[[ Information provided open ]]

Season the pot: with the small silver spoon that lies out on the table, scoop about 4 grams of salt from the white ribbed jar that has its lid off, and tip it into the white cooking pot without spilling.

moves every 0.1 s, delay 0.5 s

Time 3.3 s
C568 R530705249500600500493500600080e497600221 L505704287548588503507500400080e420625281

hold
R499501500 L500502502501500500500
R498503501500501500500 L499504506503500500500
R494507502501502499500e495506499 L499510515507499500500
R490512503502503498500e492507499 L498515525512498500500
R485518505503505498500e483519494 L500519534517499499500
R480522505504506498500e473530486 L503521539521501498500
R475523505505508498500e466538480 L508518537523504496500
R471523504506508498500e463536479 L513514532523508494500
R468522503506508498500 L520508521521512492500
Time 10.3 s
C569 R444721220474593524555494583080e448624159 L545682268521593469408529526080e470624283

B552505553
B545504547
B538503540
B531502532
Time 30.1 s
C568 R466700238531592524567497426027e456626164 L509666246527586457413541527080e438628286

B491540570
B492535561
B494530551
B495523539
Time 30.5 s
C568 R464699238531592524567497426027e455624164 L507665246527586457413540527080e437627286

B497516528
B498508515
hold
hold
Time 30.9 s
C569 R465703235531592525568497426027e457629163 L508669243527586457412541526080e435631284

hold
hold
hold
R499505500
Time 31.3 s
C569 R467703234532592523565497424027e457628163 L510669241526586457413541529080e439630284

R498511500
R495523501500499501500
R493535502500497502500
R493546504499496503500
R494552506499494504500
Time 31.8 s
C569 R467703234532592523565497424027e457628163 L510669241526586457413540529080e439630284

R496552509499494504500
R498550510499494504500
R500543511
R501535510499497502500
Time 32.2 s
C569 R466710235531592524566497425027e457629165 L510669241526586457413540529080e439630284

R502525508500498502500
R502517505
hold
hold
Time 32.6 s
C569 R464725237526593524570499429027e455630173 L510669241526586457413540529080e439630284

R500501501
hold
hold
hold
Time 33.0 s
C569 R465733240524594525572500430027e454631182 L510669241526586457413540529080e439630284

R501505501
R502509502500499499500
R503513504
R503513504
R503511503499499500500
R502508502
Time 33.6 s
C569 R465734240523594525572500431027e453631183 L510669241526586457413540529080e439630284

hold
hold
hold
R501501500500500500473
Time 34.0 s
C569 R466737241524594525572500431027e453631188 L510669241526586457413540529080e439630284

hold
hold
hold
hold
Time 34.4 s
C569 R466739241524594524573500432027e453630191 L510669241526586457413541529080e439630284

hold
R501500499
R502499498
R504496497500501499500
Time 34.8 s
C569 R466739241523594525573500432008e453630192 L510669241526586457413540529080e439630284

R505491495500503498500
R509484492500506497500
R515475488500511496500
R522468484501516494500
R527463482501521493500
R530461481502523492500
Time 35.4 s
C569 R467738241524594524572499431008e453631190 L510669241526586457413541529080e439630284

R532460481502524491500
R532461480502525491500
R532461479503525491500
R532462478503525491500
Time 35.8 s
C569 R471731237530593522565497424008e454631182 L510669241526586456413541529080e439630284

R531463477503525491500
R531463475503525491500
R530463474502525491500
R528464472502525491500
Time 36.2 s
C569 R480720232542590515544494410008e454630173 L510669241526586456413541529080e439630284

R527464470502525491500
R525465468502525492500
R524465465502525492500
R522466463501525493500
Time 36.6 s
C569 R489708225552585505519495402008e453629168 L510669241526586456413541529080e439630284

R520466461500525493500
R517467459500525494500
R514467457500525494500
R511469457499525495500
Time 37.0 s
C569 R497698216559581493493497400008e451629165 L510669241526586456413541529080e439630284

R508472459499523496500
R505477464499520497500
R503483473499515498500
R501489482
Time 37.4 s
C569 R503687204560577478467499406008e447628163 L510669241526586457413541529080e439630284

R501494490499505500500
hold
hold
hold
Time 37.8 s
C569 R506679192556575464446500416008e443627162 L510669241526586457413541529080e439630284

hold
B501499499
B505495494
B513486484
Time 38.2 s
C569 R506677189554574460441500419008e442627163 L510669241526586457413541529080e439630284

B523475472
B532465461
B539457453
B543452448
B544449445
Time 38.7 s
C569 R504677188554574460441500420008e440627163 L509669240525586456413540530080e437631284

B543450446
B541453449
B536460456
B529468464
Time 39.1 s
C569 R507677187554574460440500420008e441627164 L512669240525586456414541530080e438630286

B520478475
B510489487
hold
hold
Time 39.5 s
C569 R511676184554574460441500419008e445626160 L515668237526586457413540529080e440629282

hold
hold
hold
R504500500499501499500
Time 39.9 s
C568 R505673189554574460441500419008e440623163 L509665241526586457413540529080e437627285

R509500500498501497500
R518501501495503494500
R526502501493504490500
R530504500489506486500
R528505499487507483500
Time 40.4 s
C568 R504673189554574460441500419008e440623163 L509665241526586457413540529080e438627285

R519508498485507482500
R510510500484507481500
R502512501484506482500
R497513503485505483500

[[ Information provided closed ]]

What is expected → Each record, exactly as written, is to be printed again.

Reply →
Season the pot: with the small silver spoon that lies out on the table, scoop about 4 grams of salt from the white ribbed jar that has its lid off, and tip it into the white cooking pot without spilling.

moves every 0.1 s, delay 0.5 s

Time 3.3 s
C568 R530705249500600500493500600080e497600221 L505704287548588503507500400080e420625281

hold
R499501500 L500502502501500500500
R498503501500501500500 L499504506503500500500
R494507502501502499500e495506499 L499510515507499500500
R490512503502503498500e492507499 L498515525512498500500
R485518505503505498500e483519494 L500519534517499499500
R480522505504506498500e473530486 L503521539521501498500
R475523505505508498500e466538480 L508518537523504496500
R471523504506508498500e463536479 L513514532523508494500
R468522503506508498500 L520508521521512492500
Time 10.3 s
C569 R444721220474593524555494583080e448624159 L545682268521593469408529526080e470624283

B552505553
B545504547
B538503540
B531502532
Time 30.1 s
C568 R466700238531592524567497426027e456626164 L509666246527586457413541527080e438628286

B491540570
B492535561
B494530551
B495523539
Time 30.5 s
C568 R464699238531592524567497426027e455624164 L507665246527586457413540527080e437627286

B497516528
B498508515
hold
hold
Time 30.9 s
C569 R465703235531592525568497426027e457629163 L508669243527586457412541526080e435631284

hold
hold
hold
R499505500
Time 31.3 s
C569 R467703234532592523565497424027e457628163 L510669241526586457413541529080e439630284

R498511500
R495523501500499501500
R493535502500497502500
R493546504499496503500
R494552506499494504500
Time 31.8 s
C569 R467703234532592523565497424027e457628163 L510669241526586457413540529080e439630284

R496552509499494504500
R498550510499494504500
R500543511
R501535510499497502500
Time 32.2 s
C569 R466710235531592524566497425027e457629165 L510669241526586457413540529080e439630284

R502525508500498502500
R502517505
hold
hold
Time 32.6 s
C569 R464725237526593524570499429027e455630173 L510669241526586457413540529080e439630284

R500501501
hold
hold
hold
Time 33.0 s
C569 R465733240524594525572500430027e454631182 L510669241526586457413540529080e439630284

R501505501
R502509502500499499500
R503513504
R503513504
R503511503499499500500
R502508502
Time 33.6 s
C569 R465734240523594525572500431027e453631183 L510669241526586457413540529080e439630284

hold
hold
hold
R501501500500500500473
Time 34.0 s
C569 R466737241524594525572500431027e453631188 L510669241526586457413540529080e439630284

hold
hold
hold
hold
Time 34.4 s
C569 R466739241524594524573500432027e453630191 L510669241526586457413541529080e439630284

hold
R501500499
R502499498
R504496497500501499500
Time 34.8 s
C569 R466739241523594525573500432008e453630192 L510669241526586457413540529080e439630284

R505491495500503498500
R509484492500506497500
R515475488500511496500
R522468484501516494500
R527463482501521493500
R530461481502523492500
Time 35.4 s
C569 R467738241524594524572499431008e453631190 L510669241526586457413541529080e439630284

R532460481502524491500
R532461480502525491500
R532461479503525491500
R532462478503525491500
Time 35.8 s
C569 R471731237530593522565497424008e454631182 L510669241526586456413541529080e439630284

R531463477503525491500
R531463475503525491500
R530463474502525491500
R528464472502525491500
Time 36.2 s
C569 R480720232542590515544494410008e454630173 L510669241526586456413541529080e439630284

R527464470502525491500
R525465468502525492500
R524465465502525492500
R522466463501525493500
Time 36.6 s
C569 R489708225552585505519495402008e453629168 L510669241526586456413541529080e439630284

R520466461500525493500
R517467459500525494500
R514467457500525494500
R511469457499525495500
Time 37.0 s
C569 R497698216559581493493497400008e451629165 L510669241526586456413541529080e439630284

R508472459499523496500
R505477464499520497500
R503483473499515498500
R501489482
Time 37.4 s
C569 R503687204560577478467499406008e447628163 L510669241526586457413541529080e439630284

R501494490499505500500
hold
hold
hold
Time 37.8 s
C569 R506679192556575464446500416008e443627162 L510669241526586457413541529080e439630284

hold
B501499499
B505495494
B513486484
Time 38.2 s
C569 R506677189554574460441500419008e442627163 L510669241526586457413541529080e439630284

B523475472
B532465461
B539457453
B543452448
B544449445
Time 38.7 s
C569 R504677188554574460441500420008e440627163 L509669240525586456413540530080e437631284

B543450446
B541453449
B536460456
B529468464
Time 39.1 s
C569 R507677187554574460440500420008e441627164 L512669240525586456414541530080e438630286

B520478475
B510489487
hold
hold
Time 39.5 s
C569 R511676184554574460441500419008e445626160 L515668237526586457413540529080e440629282

hold
hold
hold
R504500500499501499500
Time 39.9 s
C568 R505673189554574460441500419008e440623163 L509665241526586457413540529080e437627285

R509500500498501497500
R518501501495503494500
R526502501493504490500
R530504500489506486500
R528505499487507483500
Time 40.4 s
C568 R504673189554574460441500419008e440623163 L509665241526586457413540529080e438627285

R519508498485507482500
R510510500484507481500
R502512501484506482500
R497513503485505483500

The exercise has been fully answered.